POSTE ITALIANE CONDANNATA ALL’ADOZIONE DEGLI ACCOMODAMENTI RAGIONEVOLI PER IL DISABILE AFFETTO DA FIBROMIALGIA: IL TRIBUNALE DI ROMA, IN FASE DI RECLAMO, CONFERMA L’ORDINANZA CHE OBBLIGA ALL’ADOZIONE DELLO SMART WORKING

  Il Tribunale di Roma, in composizione collegiale, con la recente ordinanza del 30 aprile 2024, ha confermato, anche in fase di reclamo, le domande della lavoratrice, difesa dallo Studio Legale Salvagni, volte al riconoscimento delle proprie patologie quali rientranti nella nozione eurounitaria di disabilità ed incompatibili con lo svolgimento dell’attività lavorativa in presenza, rigettando il reclamo della società.

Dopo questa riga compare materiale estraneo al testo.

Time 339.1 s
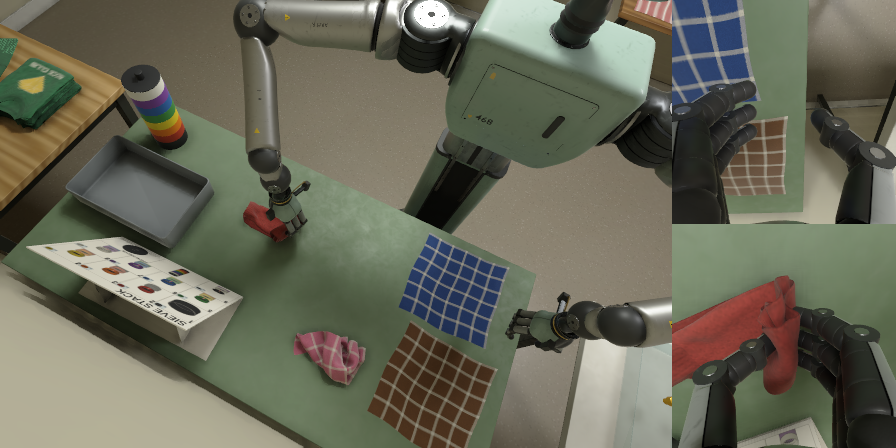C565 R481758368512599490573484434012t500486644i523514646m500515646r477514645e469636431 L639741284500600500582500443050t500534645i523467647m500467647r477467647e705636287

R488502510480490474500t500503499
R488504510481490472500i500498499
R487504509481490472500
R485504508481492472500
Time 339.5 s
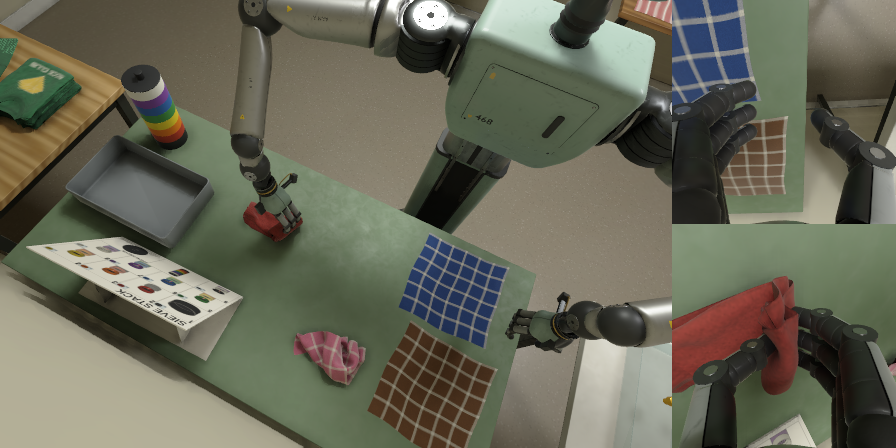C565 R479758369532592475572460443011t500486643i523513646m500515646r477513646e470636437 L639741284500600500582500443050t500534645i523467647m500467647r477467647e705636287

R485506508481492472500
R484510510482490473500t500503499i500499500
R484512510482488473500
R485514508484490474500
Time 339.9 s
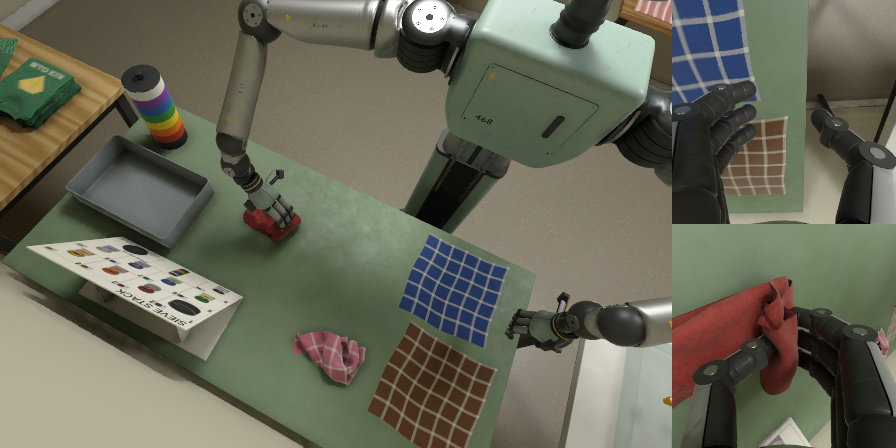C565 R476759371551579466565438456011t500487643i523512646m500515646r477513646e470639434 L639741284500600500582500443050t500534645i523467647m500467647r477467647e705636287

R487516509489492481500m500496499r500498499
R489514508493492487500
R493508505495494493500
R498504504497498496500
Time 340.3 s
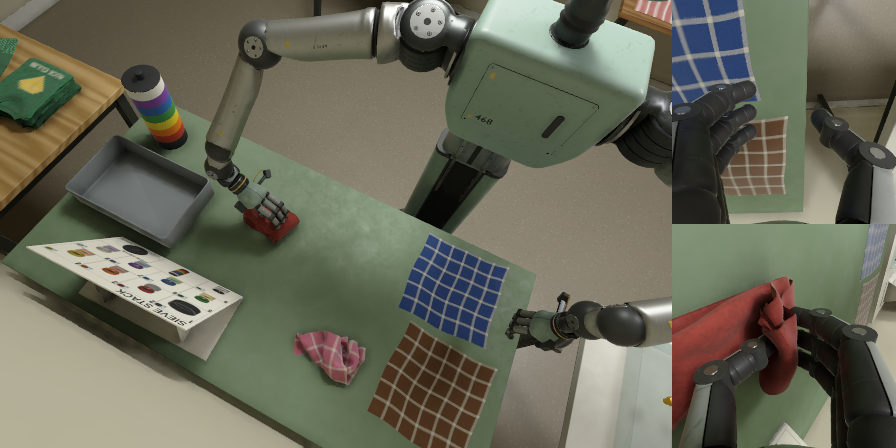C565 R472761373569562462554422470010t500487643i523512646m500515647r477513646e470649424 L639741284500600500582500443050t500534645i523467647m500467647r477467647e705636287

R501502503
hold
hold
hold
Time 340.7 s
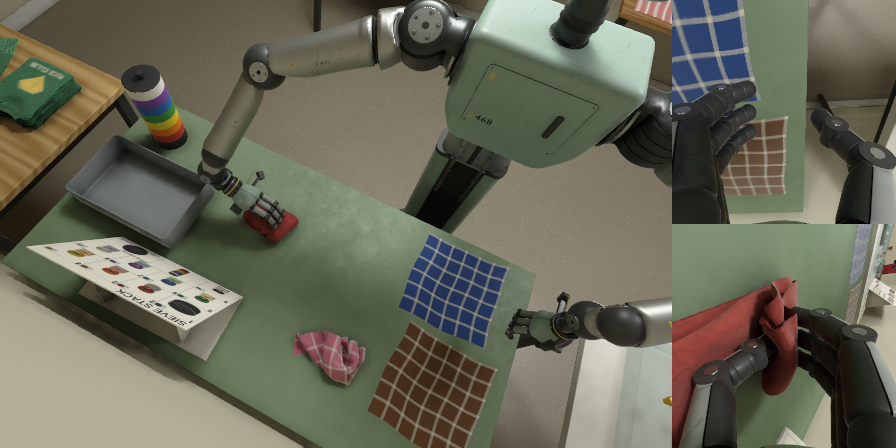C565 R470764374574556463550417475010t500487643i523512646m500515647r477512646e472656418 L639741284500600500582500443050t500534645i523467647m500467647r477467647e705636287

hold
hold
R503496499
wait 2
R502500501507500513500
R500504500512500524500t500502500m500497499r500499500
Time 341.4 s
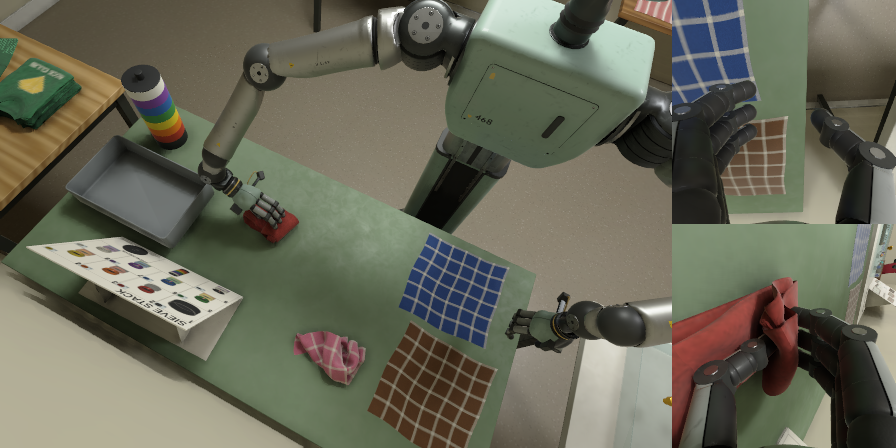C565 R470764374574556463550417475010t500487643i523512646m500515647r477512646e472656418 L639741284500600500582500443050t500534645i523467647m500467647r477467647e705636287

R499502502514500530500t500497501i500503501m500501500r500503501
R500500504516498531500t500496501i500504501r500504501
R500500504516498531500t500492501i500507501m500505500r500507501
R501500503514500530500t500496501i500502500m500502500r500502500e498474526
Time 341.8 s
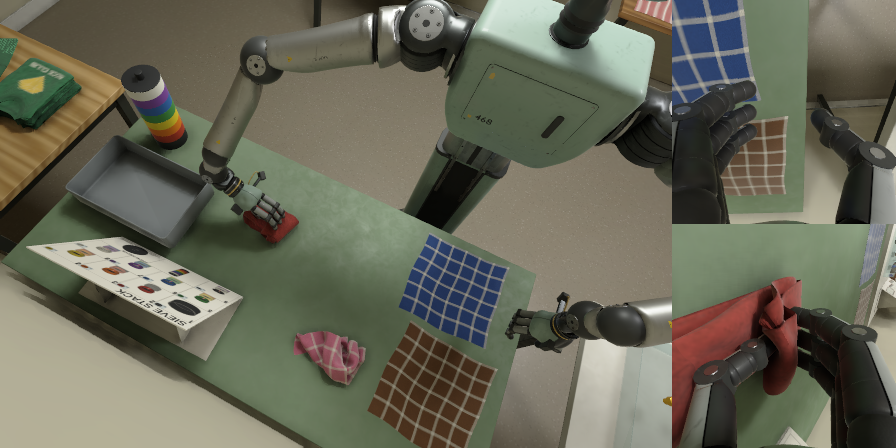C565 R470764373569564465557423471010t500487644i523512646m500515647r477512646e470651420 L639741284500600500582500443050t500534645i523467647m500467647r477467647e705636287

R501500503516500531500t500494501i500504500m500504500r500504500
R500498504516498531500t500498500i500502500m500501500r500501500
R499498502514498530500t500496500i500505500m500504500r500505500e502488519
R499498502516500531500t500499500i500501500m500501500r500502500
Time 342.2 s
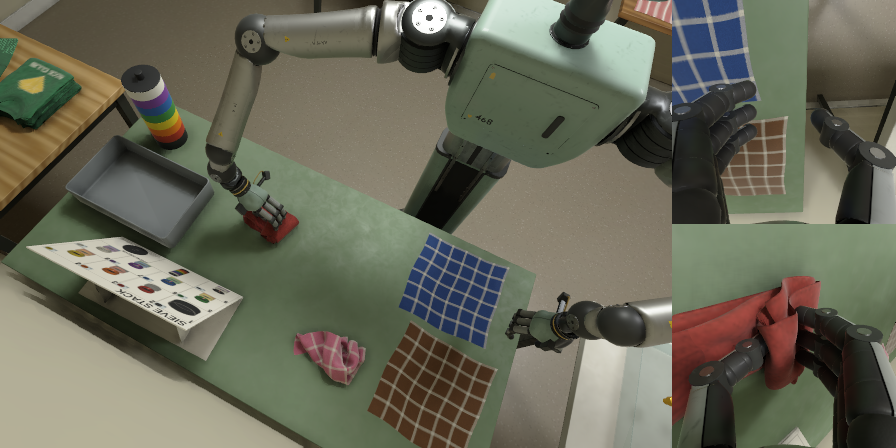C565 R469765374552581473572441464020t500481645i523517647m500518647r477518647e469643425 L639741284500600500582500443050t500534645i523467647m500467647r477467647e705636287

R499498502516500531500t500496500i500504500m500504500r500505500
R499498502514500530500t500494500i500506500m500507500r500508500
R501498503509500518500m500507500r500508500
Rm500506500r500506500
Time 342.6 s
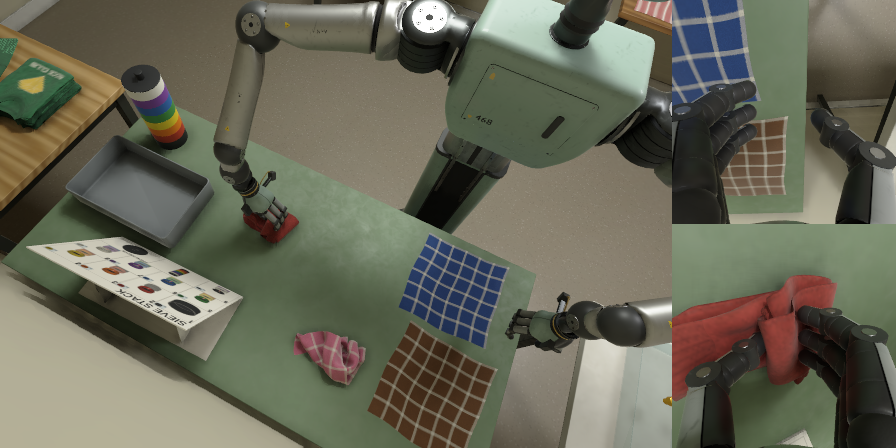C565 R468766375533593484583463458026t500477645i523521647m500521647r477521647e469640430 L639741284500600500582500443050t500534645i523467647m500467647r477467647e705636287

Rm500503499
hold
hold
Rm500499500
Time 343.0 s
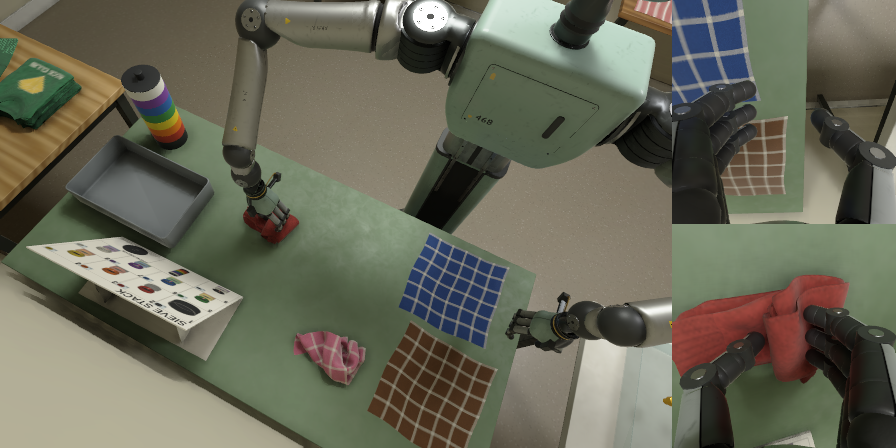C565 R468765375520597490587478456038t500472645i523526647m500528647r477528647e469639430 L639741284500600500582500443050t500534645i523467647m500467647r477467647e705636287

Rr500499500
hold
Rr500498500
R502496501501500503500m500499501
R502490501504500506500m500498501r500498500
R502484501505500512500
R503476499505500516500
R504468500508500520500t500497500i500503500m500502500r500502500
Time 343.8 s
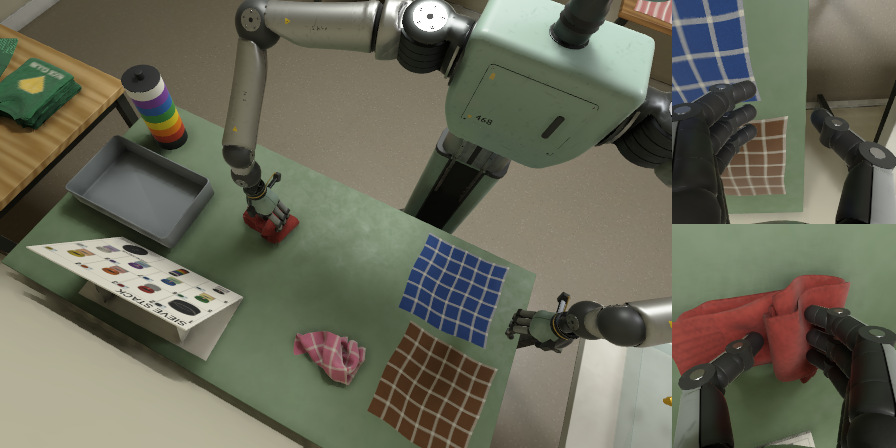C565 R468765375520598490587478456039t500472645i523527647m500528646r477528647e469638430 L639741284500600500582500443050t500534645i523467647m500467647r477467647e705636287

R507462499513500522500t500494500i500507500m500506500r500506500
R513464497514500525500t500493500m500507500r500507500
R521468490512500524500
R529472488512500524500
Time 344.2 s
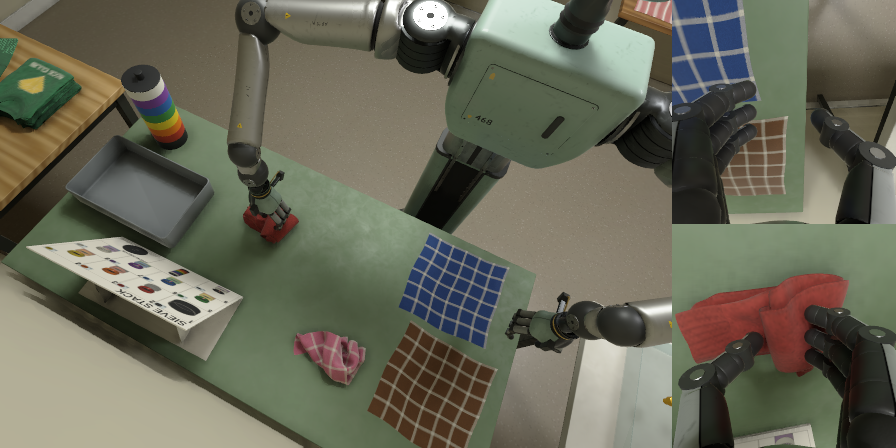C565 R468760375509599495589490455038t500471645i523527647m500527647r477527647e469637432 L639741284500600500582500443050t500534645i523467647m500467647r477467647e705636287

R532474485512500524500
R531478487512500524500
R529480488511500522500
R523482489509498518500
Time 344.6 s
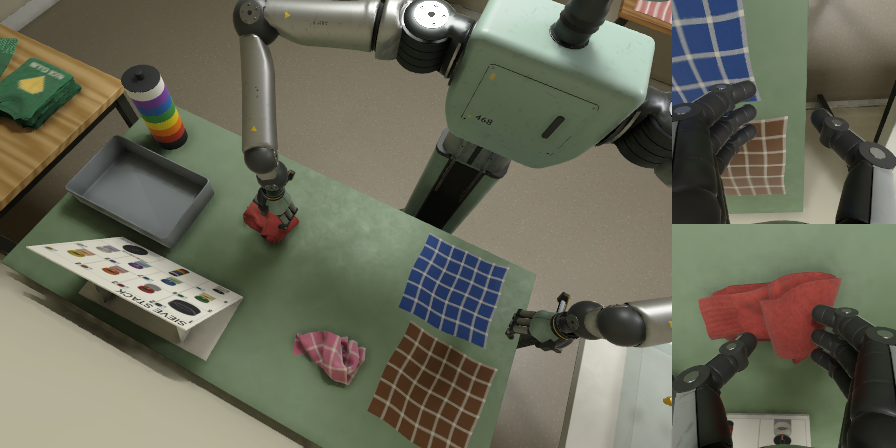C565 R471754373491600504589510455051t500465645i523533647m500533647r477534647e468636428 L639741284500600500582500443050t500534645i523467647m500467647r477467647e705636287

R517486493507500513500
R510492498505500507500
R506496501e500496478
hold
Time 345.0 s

Il Collegio ha così confermato la condanna del primo giudice nei confronti del datore di lavoro ad attuare ogni “accomodamento ragionevole” per consentire alla lavoratrice, considerata disabile secondo la nozione eurounitaria in quanto affetta da una patologia che non le permette di recarsi ogni giorno a lavoro come gli altri dipendenti, di espletare la propria attività lavorativa in condizioni di uguaglianza con gli altri lavoratori.

I Giudici, infatti, hanno ritenuto che la fibromialgia, di cui è affetta la ricorrente, sia una patologia invalidante che non consente alla medesima di svolgere le proprie mansioni in presenza, al pari degli altri lavoratori. Patologia peraltro riconosciuta anche a seguito di CTU medico legale disposta dal Tribunale stesso nel corso del giudizio.

Conseguentemente il Collegio adito, in base alla nozione di disabilità eurounitaria, ha dichiarato che il rifiuto della società di consentire alla lavoratrice di svolgere la prestazione in modalità di telelavoro e/o lavoro agile configuri una discriminazione indiretta ai sensi dell’art. 2, comma 1, lett. b), d.lgs. 216/2003. Ciò anche in considerazione del fatto che il perdurare della modalità di svolgimento della prestazione, prevalentemente in presenza, fosse idonea ad aggravare le condizioni di salute della lavoratrice.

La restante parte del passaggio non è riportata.